Since the early 1980s a number of promising reports on the use of conventional radiotherapy in the treatment of ONSM have been published.2–6 Conformal stereotactic fractionated irradiation protocols have evolved in the more recent past, giving evidence that this treatment may permanently preserve or even restore vision with a minimum of adverse reactions; however, the total number of patients reported to have been treated by this new approach is small.6–10 We report on 15 consecutive patients with primary ONSM treated according to a standardised stereotactic fractionated irradiation protocol.
PATIENTS AND METHODS
Between 1989 and 2000, 15 patients (12 females, mean age 51.5 years; three males; mean age 35 years) were seen at the University Eye Hospital Tübingen for primary ONSM with signs of progressive disease (Table 1). Careful medical and neurological evaluation was performed in each patient to exclude systemic disease. Confirmatory biopsy was carried out in three patients. In all others, diagnosis was based on clinical criteria and the typical radiographic appearance on magnetic resonance imaging (MRI) or computed tomography (CT).

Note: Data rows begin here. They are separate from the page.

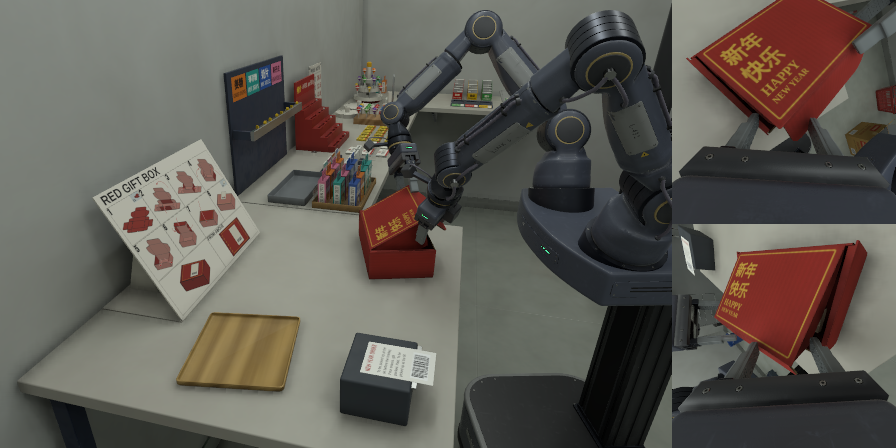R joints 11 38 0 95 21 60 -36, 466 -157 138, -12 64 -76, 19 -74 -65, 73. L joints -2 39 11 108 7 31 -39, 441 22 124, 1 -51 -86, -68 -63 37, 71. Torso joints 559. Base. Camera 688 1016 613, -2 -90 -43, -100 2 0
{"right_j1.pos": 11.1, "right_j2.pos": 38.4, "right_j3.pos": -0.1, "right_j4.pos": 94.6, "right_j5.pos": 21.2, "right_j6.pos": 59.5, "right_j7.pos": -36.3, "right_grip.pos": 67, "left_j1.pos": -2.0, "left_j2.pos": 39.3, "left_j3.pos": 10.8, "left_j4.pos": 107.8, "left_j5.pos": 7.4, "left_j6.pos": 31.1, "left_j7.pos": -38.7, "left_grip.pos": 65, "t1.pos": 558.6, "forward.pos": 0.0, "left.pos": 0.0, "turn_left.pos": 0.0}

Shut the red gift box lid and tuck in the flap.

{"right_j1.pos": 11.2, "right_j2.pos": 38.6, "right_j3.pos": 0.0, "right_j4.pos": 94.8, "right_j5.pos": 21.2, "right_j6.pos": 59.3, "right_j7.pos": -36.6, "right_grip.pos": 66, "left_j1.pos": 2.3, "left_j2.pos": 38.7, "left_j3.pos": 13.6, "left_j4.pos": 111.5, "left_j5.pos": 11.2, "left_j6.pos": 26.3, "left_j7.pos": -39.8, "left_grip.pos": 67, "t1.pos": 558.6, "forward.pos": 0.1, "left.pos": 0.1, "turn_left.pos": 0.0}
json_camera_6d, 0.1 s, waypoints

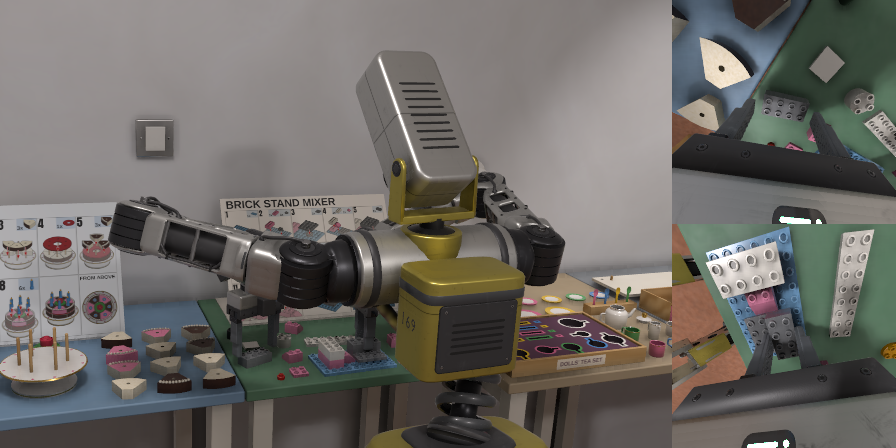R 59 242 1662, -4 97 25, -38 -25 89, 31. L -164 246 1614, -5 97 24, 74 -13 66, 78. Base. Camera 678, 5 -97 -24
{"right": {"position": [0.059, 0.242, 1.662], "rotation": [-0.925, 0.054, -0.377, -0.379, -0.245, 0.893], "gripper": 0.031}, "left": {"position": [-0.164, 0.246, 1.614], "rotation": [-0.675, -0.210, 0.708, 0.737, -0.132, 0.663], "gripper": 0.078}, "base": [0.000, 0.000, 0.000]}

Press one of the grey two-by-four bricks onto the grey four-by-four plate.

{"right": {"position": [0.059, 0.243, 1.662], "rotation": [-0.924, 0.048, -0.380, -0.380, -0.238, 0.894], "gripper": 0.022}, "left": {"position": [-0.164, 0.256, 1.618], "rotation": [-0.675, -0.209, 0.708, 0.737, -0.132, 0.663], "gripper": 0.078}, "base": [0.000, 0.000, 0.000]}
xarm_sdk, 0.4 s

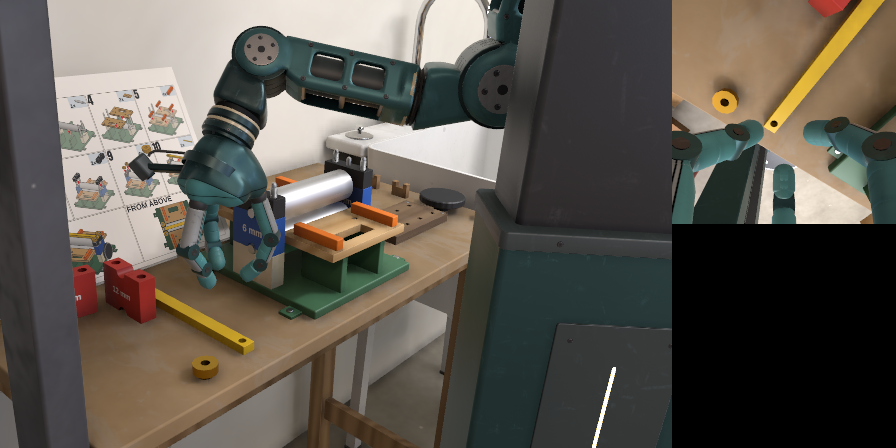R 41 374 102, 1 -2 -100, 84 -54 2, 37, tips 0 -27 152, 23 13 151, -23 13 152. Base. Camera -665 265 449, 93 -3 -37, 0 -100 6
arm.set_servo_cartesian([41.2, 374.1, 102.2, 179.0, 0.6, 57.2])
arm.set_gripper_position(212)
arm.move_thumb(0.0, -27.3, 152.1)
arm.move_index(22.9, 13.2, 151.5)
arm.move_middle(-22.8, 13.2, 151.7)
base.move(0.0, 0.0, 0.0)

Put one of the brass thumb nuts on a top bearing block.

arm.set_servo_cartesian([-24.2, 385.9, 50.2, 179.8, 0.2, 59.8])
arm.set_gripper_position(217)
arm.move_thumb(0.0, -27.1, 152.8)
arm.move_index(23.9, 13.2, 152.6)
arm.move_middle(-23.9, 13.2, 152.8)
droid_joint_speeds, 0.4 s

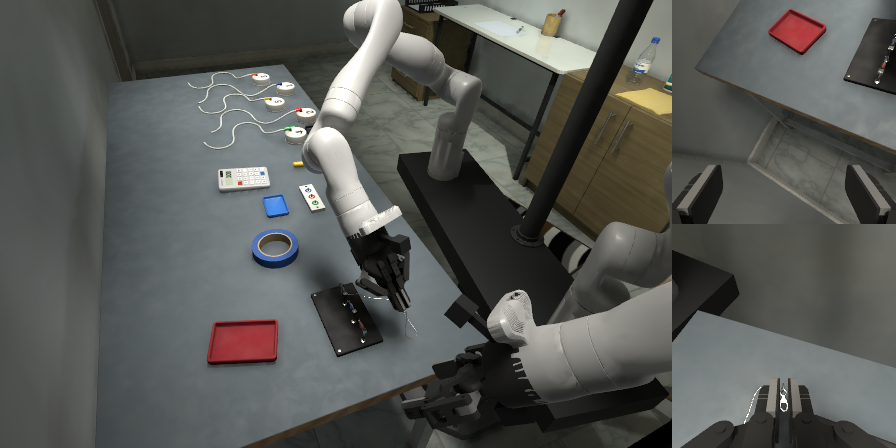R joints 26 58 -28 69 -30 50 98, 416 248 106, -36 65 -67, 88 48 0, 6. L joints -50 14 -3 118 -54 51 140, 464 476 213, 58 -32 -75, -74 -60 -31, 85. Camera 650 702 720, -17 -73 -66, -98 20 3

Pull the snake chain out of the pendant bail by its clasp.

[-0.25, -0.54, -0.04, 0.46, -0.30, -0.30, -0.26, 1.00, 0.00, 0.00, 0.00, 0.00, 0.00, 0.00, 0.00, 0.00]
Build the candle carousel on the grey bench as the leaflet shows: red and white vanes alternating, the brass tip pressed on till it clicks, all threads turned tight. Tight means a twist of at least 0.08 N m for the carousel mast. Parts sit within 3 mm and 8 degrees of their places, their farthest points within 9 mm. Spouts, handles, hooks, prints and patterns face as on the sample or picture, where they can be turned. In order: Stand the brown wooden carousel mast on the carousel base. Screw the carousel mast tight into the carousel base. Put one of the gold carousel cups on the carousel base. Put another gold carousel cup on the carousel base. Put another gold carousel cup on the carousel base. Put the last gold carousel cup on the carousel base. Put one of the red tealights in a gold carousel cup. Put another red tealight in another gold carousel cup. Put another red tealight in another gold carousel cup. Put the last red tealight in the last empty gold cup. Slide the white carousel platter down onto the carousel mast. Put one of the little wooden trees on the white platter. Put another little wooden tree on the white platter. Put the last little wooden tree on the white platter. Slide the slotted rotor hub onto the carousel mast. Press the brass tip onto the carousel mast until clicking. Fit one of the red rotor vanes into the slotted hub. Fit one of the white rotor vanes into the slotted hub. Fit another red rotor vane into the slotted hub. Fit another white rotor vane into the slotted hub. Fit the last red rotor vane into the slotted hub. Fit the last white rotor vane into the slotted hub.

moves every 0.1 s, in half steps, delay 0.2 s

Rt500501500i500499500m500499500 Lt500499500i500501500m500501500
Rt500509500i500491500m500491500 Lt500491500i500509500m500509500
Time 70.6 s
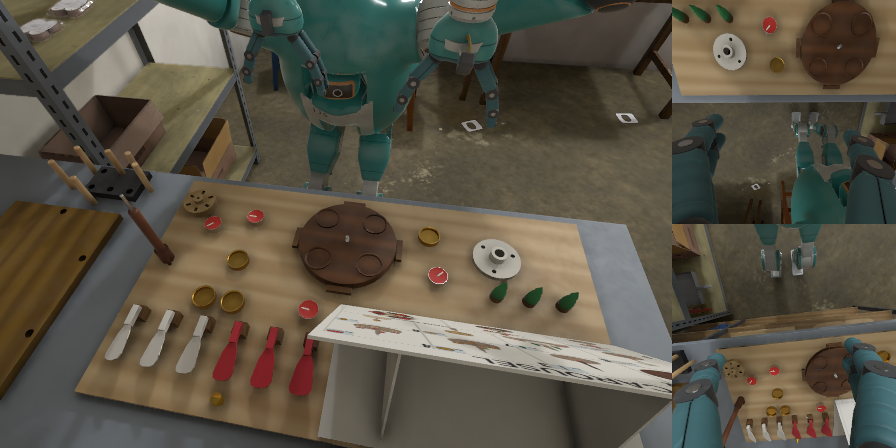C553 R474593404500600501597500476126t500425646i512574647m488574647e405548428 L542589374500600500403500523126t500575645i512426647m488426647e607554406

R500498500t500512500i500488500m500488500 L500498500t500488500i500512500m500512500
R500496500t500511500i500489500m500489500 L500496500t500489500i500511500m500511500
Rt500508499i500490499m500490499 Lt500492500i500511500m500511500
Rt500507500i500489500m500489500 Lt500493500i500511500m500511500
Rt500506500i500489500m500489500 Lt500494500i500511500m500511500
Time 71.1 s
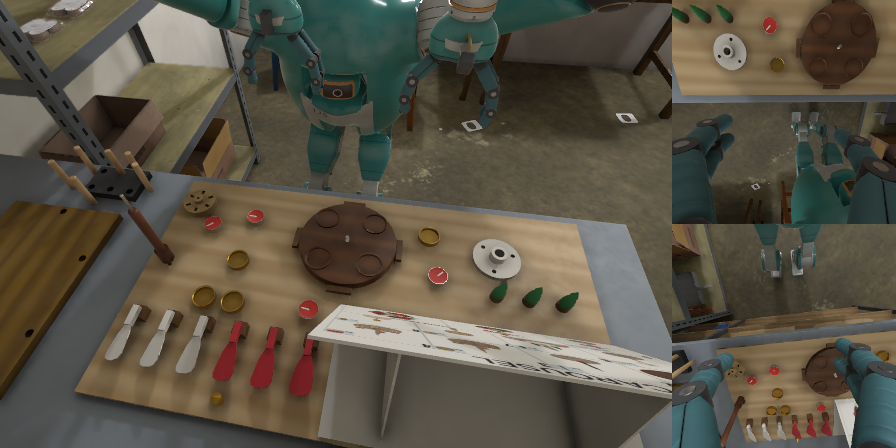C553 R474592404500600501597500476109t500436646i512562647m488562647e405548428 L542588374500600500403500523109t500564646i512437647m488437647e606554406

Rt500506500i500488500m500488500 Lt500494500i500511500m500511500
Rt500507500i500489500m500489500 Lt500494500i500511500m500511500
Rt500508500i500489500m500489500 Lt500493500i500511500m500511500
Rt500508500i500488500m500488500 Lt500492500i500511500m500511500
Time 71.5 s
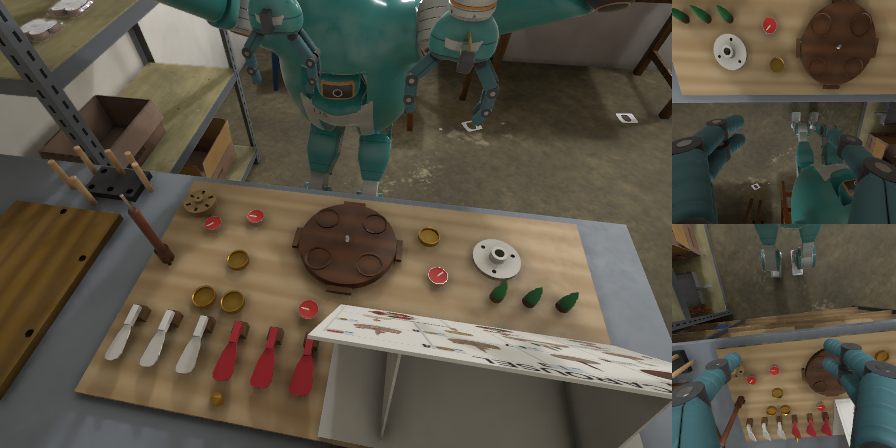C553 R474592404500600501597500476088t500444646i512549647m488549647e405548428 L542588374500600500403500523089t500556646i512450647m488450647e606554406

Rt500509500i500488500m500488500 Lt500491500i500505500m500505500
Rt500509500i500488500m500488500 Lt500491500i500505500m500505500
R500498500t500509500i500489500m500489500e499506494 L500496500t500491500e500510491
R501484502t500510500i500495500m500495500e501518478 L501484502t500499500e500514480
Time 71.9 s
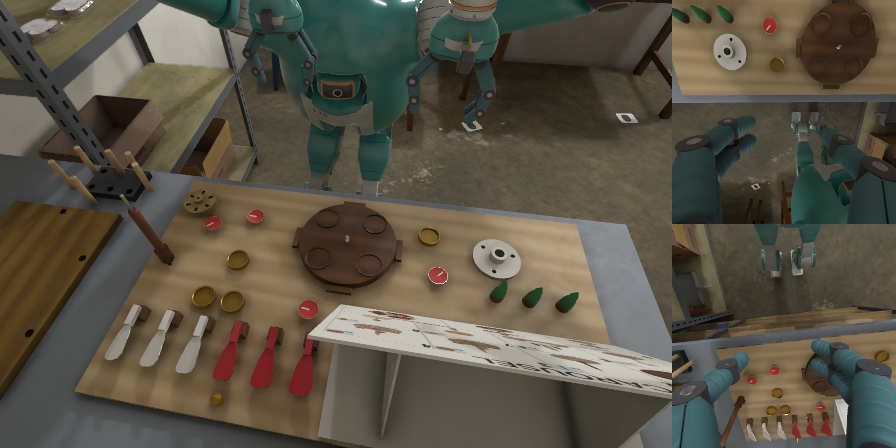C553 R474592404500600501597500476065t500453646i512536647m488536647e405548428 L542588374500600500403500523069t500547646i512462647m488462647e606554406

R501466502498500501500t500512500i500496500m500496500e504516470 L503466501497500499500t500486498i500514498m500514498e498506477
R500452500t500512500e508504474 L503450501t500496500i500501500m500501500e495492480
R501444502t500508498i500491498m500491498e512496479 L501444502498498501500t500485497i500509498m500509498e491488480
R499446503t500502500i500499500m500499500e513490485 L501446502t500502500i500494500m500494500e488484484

Ophthalmological investigation included best corrected visual acuity tested with a Snellen chart11 at a 5 metre distance, assessment of a relative afferent pupillary defect (RAPD), motility testing, slit lamp investigation of the anterior segment, and funduscopy. Testing of visual fields was done with the Goldmann perimeter, and within the 30° area with the Tübingen manual perimeter or Tübingen automated perimeter, respectively. To obtain reliable results on follow up, only similar performance measurements recorded were considered, and only absolute scotomas were evaluated. The evaluation of visual fields was done using a modified Esterman grid,12 indicating the percentage of visual field loss by counting the number of absolute defects.
Criteria for relevant deterioration or amelioration were as follows: decline or increase of visual acuity of two or more lines, change of at least 8% of visual field, or progression in imaging.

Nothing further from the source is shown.